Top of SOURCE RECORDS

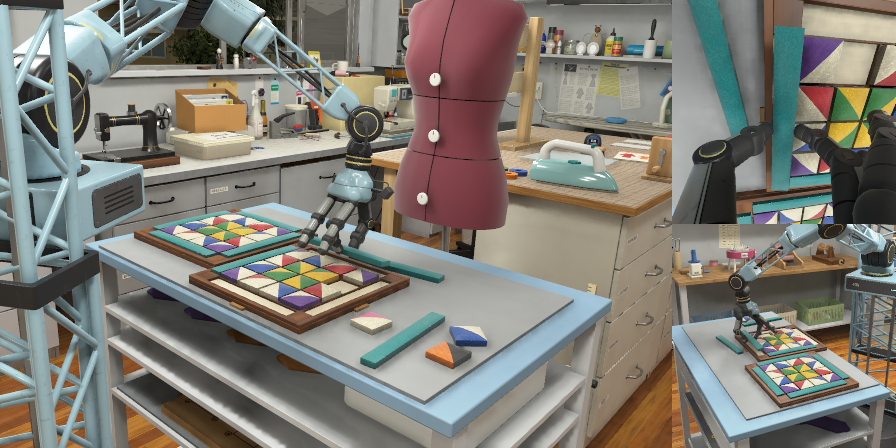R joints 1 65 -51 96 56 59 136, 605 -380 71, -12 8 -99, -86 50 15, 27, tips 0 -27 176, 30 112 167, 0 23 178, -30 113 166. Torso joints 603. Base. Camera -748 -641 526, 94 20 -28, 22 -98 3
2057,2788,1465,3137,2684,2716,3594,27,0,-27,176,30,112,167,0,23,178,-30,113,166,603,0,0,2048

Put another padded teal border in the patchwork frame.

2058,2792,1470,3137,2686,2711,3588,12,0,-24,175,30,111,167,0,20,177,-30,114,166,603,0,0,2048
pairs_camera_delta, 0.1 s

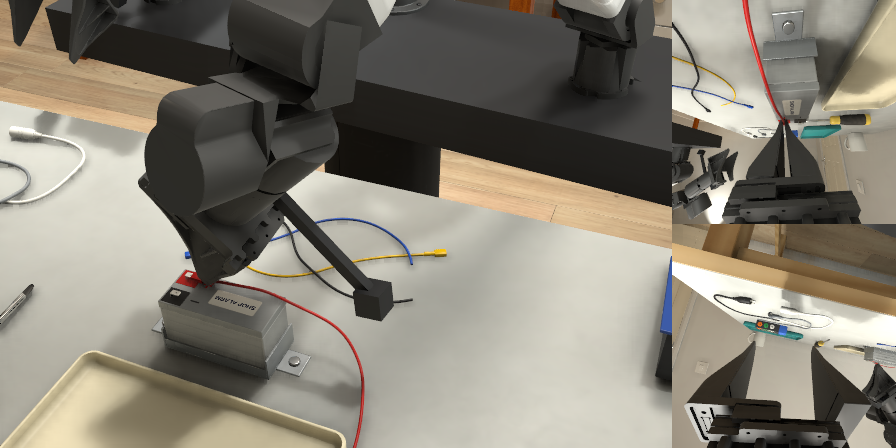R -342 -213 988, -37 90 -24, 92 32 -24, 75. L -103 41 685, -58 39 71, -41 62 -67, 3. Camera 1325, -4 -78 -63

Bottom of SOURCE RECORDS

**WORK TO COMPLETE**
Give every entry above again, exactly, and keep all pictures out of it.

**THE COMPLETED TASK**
R joints 1 65 -51 96 56 59 136, 605 -380 71, -12 8 -99, -86 50 15, 27, tips 0 -27 176, 30 112 167, 0 23 178, -30 113 166. Torso joints 603. Base. Camera -748 -641 526, 94 20 -28, 22 -98 3
2057,2788,1465,3137,2684,2716,3594,27,0,-27,176,30,112,167,0,23,178,-30,113,166,603,0,0,2048

Put another padded teal border in the patchwork frame.

2058,2792,1470,3137,2686,2711,3588,12,0,-24,175,30,111,167,0,20,177,-30,114,166,603,0,0,2048
pairs_camera_delta, 0.1 s

R -342 -213 988, -37 90 -24, 92 32 -24, 75. L -103 41 685, -58 39 71, -41 62 -67, 3. Camera 1325, -4 -78 -63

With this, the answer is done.